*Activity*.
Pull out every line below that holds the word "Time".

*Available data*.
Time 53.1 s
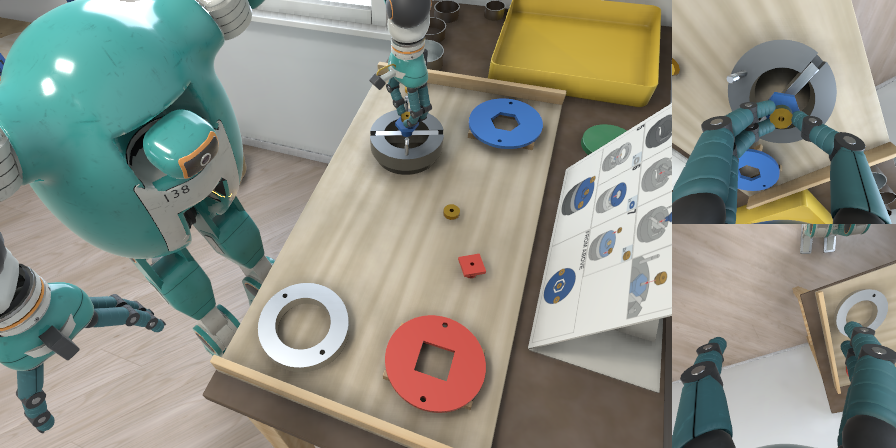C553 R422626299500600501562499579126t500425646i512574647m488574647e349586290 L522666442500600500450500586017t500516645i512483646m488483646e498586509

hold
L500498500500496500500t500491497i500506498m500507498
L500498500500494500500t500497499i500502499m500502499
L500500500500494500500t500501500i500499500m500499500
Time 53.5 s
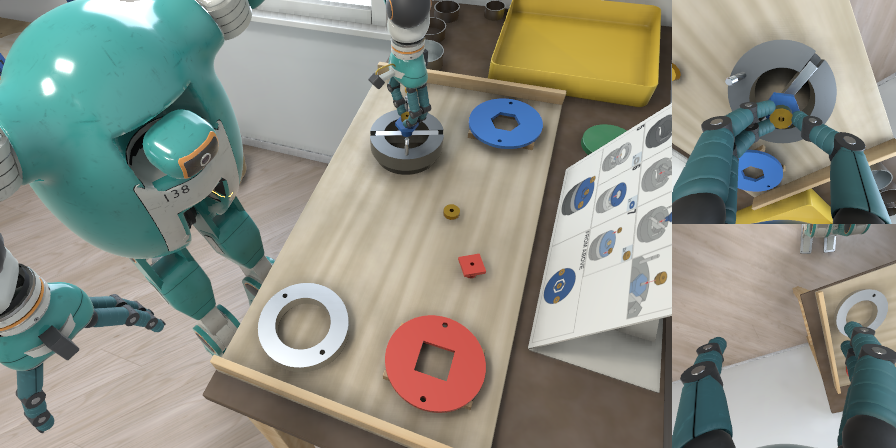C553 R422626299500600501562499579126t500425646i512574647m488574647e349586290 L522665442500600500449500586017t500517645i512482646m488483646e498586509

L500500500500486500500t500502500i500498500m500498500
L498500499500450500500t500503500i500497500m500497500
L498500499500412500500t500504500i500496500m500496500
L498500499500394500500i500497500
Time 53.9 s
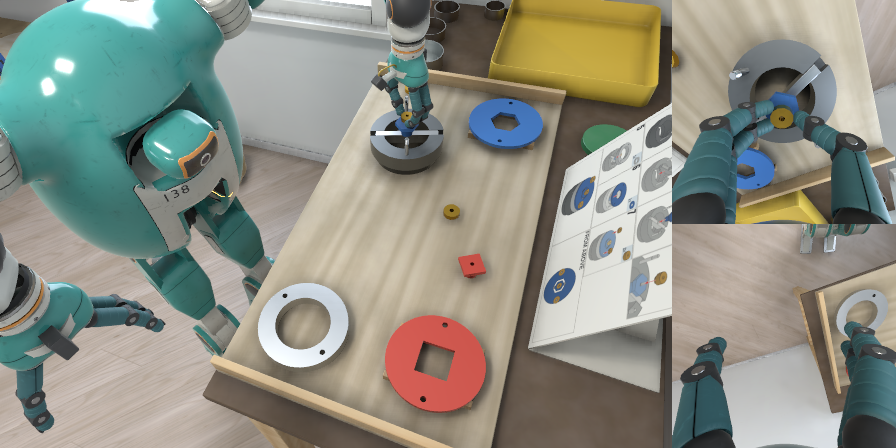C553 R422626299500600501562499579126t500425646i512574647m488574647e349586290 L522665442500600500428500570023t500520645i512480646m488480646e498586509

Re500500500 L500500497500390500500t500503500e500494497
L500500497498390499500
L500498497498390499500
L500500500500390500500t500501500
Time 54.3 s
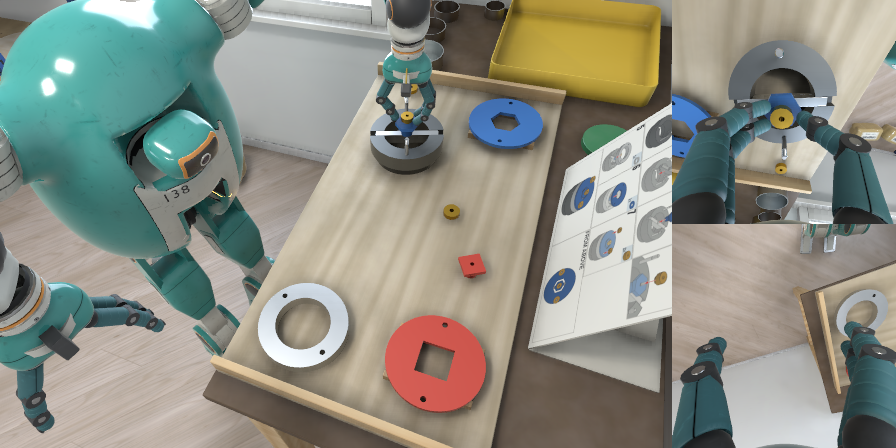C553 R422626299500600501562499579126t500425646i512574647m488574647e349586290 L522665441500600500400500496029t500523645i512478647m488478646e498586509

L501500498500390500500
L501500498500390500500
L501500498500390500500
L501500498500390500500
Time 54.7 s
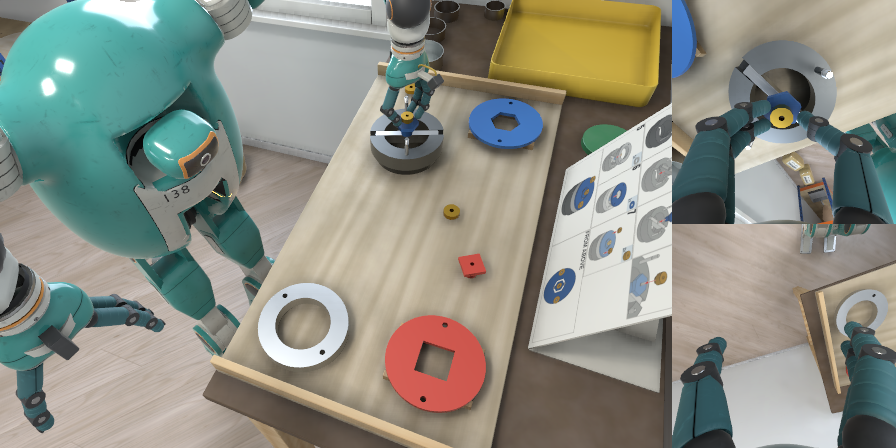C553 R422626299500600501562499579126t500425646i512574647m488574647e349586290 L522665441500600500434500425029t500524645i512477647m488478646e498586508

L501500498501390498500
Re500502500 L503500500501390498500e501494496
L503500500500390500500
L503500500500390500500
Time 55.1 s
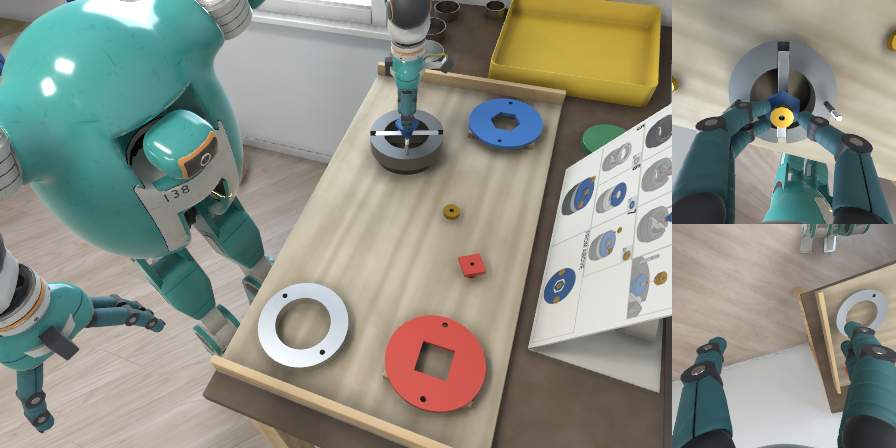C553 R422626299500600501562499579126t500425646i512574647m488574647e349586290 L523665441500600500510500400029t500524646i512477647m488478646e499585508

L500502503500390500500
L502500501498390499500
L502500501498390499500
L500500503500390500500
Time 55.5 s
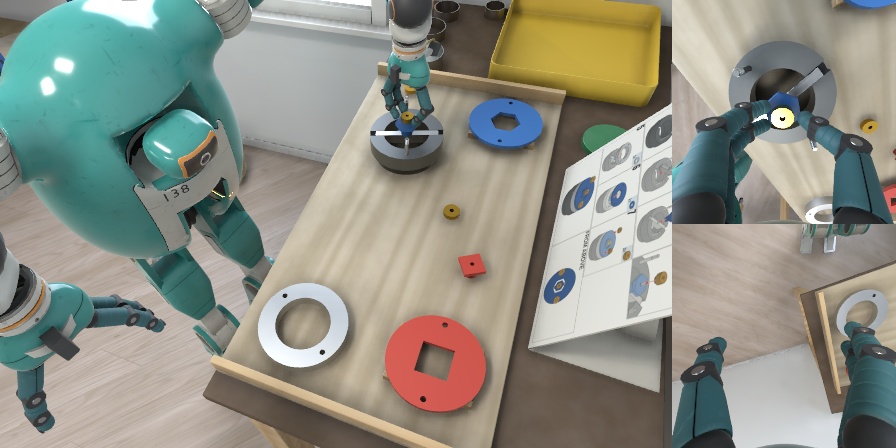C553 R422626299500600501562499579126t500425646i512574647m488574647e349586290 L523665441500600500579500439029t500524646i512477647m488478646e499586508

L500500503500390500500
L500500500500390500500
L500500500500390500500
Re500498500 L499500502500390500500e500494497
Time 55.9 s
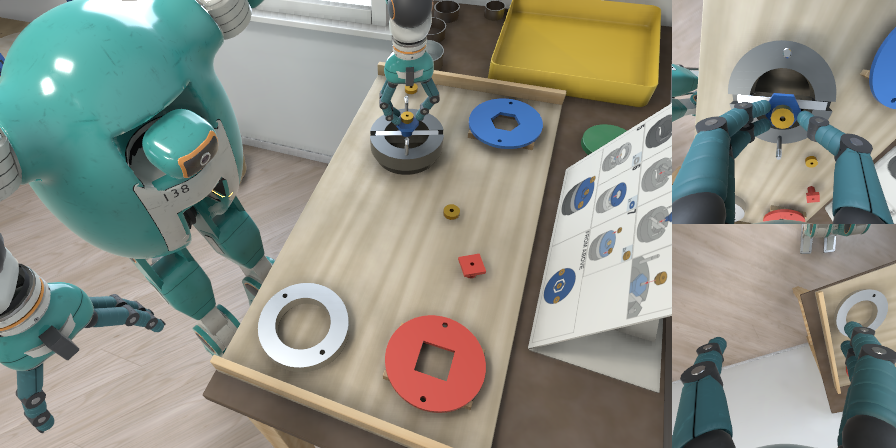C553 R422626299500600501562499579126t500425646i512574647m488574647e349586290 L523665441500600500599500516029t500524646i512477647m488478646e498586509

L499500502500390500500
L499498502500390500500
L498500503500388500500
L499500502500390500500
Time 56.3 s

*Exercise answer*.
Time 53.1 s
Time 53.5 s
Time 53.9 s
Time 54.3 s
Time 54.7 s
Time 55.1 s
Time 55.5 s
Time 55.9 s
Time 56.3 s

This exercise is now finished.